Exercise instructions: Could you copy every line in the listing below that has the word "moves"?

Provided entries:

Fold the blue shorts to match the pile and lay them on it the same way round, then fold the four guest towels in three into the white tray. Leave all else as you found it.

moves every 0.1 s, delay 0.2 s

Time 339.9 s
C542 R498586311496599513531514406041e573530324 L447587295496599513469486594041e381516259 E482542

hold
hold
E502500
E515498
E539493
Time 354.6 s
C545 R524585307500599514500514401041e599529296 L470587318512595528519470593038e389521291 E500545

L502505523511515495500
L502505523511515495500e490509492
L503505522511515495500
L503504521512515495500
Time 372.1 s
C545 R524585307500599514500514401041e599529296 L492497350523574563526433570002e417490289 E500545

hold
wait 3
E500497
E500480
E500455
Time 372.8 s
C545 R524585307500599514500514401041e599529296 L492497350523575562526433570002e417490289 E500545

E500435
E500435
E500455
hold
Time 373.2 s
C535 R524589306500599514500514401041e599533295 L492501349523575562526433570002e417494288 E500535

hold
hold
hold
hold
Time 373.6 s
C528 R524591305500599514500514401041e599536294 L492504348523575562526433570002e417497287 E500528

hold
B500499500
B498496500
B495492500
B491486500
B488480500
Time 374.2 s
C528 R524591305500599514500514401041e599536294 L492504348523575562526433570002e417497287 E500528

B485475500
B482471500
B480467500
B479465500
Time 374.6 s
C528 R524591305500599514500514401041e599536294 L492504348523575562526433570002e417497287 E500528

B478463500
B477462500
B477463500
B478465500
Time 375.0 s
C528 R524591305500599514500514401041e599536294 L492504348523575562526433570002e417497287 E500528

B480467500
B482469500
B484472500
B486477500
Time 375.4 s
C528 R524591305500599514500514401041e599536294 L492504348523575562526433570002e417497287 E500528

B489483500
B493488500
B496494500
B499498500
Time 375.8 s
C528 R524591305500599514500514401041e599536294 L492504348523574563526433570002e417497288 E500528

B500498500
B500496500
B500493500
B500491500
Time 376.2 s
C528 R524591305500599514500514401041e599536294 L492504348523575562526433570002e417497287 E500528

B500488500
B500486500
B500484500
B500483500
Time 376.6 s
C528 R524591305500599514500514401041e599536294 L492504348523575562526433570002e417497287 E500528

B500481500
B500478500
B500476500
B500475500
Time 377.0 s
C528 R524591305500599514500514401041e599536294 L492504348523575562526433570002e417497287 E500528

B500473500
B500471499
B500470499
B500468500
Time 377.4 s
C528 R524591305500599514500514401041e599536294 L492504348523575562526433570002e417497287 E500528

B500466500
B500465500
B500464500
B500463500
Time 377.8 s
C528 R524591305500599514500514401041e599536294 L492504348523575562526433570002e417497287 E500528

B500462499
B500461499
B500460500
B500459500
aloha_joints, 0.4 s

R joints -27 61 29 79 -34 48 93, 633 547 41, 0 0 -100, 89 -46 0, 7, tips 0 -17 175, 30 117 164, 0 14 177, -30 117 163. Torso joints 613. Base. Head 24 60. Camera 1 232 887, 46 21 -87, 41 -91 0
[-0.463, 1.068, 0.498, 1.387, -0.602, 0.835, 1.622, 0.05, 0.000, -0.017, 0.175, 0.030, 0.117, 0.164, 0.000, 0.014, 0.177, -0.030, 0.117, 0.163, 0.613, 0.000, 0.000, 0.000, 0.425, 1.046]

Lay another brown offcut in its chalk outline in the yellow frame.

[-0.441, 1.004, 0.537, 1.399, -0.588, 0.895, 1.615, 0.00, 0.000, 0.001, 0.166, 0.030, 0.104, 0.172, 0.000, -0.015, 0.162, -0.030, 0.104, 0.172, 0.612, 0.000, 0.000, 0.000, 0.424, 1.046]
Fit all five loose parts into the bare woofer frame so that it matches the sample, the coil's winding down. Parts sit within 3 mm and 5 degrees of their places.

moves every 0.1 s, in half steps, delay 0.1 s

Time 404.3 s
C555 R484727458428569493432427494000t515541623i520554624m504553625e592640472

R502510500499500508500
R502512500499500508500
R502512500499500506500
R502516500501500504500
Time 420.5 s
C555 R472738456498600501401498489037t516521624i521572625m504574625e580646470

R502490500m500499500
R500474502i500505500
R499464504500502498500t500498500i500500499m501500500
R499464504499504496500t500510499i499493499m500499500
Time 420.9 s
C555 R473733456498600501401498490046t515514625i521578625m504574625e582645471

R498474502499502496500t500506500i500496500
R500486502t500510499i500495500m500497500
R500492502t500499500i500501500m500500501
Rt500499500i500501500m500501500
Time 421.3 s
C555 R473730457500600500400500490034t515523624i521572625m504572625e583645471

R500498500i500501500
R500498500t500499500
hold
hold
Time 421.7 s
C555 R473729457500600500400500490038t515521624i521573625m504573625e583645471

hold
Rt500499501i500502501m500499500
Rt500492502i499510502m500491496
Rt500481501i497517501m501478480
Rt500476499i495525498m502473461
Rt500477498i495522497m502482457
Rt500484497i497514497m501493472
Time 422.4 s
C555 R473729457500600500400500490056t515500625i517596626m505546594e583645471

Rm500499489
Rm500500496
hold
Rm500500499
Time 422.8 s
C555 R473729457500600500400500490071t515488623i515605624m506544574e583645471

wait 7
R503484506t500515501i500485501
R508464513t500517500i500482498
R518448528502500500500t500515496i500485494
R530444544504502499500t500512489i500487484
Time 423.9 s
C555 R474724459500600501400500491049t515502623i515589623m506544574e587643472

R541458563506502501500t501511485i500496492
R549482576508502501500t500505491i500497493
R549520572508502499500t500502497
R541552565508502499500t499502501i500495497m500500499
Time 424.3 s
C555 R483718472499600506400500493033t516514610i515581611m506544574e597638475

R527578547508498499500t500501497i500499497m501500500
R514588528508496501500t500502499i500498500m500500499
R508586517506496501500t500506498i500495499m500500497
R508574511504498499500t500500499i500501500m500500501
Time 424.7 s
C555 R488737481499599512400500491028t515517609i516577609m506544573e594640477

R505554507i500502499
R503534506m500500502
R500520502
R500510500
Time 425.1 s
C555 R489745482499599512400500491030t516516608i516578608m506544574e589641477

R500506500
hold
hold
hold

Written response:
moves every 0.1 s, delay 0.2 s
moves every 0.1 s, in half steps, delay 0.1 s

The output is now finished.